Initially, 660 articles were identified in the PubMed and EMBASE databases and 500 articles in the Dimensions database. These were reviewed for relevance by two reviewers, with a third to resolve any disputes. Inclusion criteria included: articles in English language, full text articles, randomized controlled trials, case cohort studies, retrospective observational studies and review papers. Exclusion criteria included: studies in infants, adolescent or adults, preclinical studies, no peptide-based feeds studies or studies evaluating irrelevant outcomes for the purpose of this paper. After considering the inclusion and exclusion criteria, 643 and 498 articles were excluded and the number of relevant articles to 19, comprising 12 clinical studies and 7 review articles. This included all publications that conformed to the inclusion criteria. Supplementary Figure S1 and Table S1 provide details of each included publication.

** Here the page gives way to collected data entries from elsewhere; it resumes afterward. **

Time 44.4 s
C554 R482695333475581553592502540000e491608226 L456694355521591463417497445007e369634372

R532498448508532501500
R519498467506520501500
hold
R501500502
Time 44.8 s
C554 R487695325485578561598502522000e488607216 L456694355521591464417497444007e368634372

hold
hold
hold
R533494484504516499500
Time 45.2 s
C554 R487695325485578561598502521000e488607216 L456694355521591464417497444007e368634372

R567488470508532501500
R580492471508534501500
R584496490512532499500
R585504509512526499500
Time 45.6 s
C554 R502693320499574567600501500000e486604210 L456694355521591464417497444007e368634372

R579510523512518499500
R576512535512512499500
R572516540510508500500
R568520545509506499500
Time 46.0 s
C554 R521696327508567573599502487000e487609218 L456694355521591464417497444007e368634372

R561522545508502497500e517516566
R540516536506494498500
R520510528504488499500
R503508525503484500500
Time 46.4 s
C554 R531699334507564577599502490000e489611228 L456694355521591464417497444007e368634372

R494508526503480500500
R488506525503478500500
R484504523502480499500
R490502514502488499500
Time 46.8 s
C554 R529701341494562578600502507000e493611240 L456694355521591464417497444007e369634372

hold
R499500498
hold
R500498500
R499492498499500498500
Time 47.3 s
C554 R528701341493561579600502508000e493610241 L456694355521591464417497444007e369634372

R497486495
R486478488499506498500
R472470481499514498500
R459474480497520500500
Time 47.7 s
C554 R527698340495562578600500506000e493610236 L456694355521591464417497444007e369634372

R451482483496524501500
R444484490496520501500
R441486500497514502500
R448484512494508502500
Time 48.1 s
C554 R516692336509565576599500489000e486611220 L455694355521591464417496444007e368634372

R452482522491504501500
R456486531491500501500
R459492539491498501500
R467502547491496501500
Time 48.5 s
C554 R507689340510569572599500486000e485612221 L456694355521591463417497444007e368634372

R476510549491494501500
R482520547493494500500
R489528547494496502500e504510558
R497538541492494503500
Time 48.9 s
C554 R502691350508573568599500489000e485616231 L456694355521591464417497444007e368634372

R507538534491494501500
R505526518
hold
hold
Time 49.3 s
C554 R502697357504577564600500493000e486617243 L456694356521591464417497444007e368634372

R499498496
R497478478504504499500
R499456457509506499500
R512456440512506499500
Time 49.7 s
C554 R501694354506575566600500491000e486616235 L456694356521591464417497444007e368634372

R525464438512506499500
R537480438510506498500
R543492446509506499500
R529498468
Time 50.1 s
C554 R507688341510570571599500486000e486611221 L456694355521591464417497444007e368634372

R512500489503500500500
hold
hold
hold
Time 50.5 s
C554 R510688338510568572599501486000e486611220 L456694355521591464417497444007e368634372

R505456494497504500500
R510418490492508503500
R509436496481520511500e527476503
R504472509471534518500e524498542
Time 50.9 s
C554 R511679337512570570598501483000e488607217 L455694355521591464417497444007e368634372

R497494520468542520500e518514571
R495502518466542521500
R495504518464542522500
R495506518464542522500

Identification of malnutrition in children

The recent 2023 WHO guideline on the prevention and management of wasting in infants and children under 5 years of age recommends that all infants and young children should be triaged as soon as they enter a health facility or have contact with a health worker to ensure that those with emergency or danger signs receive immediate life-saving care. In addition, the identification of nutritional status is a vital aspect of the initial assessment to ensure that children with malnutrition receive prompt and appropriate nutritional interventions (14). The WHO definitions for moderate and severe paediatric malnutrition using a single data point are well established and include weight-for-height z score, body mass index (BMI)-for-age z score, mid upper arm circumference (MUAC) z score (for all three, moderate: −2 to −2.9; severe: −3 or below), and length/height-for-age z score (moderate: −2 to −3; severe: below −3) (14). Easy-to-use tools such as the MUAC z score tape are readily available and may help with the accurate and early identification of children at risk (15, 16). In particular, the MUAC z score tape can provide a more reliable assessment in children with neurological conditions such as cerebral palsy due to the challenges with joint contractures, movement disorders and muscle atrophy. It may also be helpful in patients with fluid shifts such as ascites or oedema as well as patients with hepato-/splenomegaly or solid tumor mass where body weight may be affected (17) (see Supplementary Material).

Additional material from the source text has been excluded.